Yesterday, the world experienced major outages in its mobile networks, including loss of service for 32 million Britons on O2 and other carriers as well as millions more in Japan and other parts of the globe. The rumor is that many private IoT networks were affected by this same outage, most of which we’ll probably never hear about.

The root cause? An expired certificate, at least according to Ericsson, the service provider behind the outage.

This outage was hugely costly down the whole value chain. Ericsson suffered public embarrassment, had a major service crisis to deal with, and - for all we know - will be paying hefty penalties for missing SLAs. Mobile providers like O2 and SoftBank had huge customer service problems with the resulting costs incurred and brand damage. And many, many end users were without mobile service for at least several hours and upwards of nearly a day, which at a minimum is highly inconvenient and can sometimes be threatening to business success or health and safety.

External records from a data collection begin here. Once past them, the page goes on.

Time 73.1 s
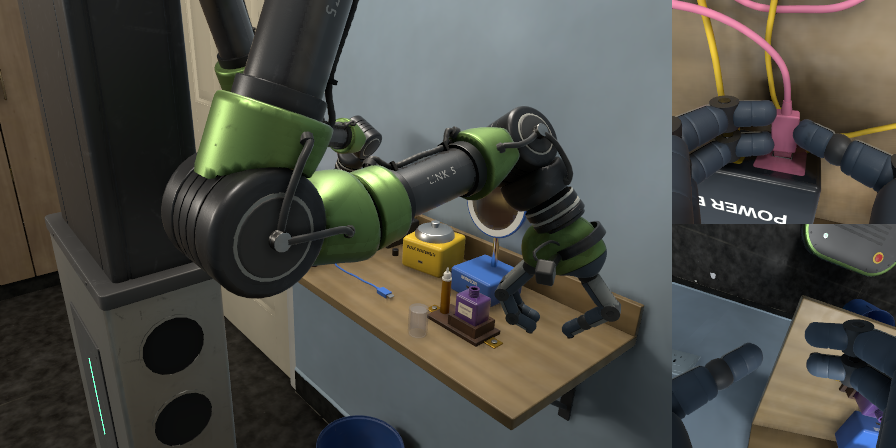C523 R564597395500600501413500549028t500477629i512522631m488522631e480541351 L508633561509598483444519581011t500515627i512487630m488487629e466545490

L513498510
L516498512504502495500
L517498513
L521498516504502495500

This episode illustrates a few important points about digital certificates:

  1. They are everywhere. Certificates are a foundational component of our secure IT infrastructure and there is no avoiding them. Without certificates, all the electronic systems we rely on today would cease to function, including credit card payments, automobiles, ATMs, public transport, social networks, mobile devices, air travel, medical equipment, cable TV, and much, much more.
  2. IT networks continue to increase in complexity. New architectures such as cloud, VMs, and containerization have added to what are already unfathomably complicated networks. And, as our applications and data continue to proliferate, this complexity will grow.
  3. Interdependence reigns. In this case, a single outage at a single service provider took down networks around the world. This interdependence is an unavoidable fact of today’s technology services and will only continue to increase over time.

For all these reasons, reliable certificate management is more important than ever. Enterprises need to discover, track, and manage the lifecycle of certificates in a reliable way that doesn’t depend on individuals tracking and acting on them. And that means they need to rely on software automation to help them do so.